One photo, obtained by Gawker, showed Rosenthal holding a replica M-16 and a bottle of wine while recreating the June 2001 Nepalese royal massacre, with a calendar on the wall showing the photo was taken the same month.
— Adam Weinstein (@AdamWeinstein) June 23, 2015
The massacre was a gruesome scene, with Prince Dipendra, armed with three guns including an M-16, killing nine members of his family before committing suicide. Two children were saved when Prince Paras pulled a sofa over them amidst the gunfire.
The NYT staff do not stick to just mocking heinous mass shootings, however. Another photo shows Executive Editor Bill Keller standing over a recreation of the Heaven’s Gate Cult mass suicide.
On March 26, 1997, 38 members of the cult, as well as their leader Marshall Applewhite, were found dead, lying neatly in matching outfits. The members of the cult had consumed a mixture of phenobarbital and applesauce, which they washed down with vodka before placing plastic bags over their heads to cause asphyxiation.
The members believed that they would board a UFO that was following the Hale-Bopp comet.
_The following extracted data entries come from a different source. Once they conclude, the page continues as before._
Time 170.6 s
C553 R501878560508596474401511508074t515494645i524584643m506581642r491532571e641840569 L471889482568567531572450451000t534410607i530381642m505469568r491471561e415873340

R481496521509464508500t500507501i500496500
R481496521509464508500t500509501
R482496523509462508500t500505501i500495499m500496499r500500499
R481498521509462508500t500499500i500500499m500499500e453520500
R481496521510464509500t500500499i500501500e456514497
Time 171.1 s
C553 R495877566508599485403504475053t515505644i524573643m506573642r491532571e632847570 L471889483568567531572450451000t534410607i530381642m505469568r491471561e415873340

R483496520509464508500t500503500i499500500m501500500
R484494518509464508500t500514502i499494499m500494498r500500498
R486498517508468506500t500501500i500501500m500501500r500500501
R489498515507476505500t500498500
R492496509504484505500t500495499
— 78tiger (@78tiger) June 23, 2015
The photos were posted to a private Facebook group of New York Times alumni, by Anne Cronin, the current Bloomberg View editor. In a statement to Gawker she wrote that the photos are part of a “wonderful inhouse tradition,” and made no apologies for the insensitive content.
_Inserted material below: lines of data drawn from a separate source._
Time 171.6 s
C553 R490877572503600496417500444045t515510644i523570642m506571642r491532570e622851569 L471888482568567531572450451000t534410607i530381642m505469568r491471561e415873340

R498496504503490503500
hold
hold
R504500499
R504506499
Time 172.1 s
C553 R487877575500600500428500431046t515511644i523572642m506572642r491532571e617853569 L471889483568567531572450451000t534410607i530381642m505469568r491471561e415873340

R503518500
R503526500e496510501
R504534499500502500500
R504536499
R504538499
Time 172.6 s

Cronin expressed frustration that the photos were leaked from the group, which is intended to be private.
“I used to organize a Seersucker Day at the Times to mark the first full day of summer,” Cronin wrote. “I took all the photos every year and posted some on the New York Times Alumni forum, which asks that we not share this material with anyone outside the group.”
In a statement to Gawker, current Times publisher Arthur Sulzberger Jr. said: “These photos are in poor taste, not reflective of the values of The New York Times and deeply regrettable.”
When Gawker approached Keller for comment, he responded with a fairly clever zing against their website, but failed to address the offensive nature of the photos.
“This is what journalists did with their childish impulses before there was Gawker,” Keller stated.
Rosenthal has yet to comment on or publicly address the photos.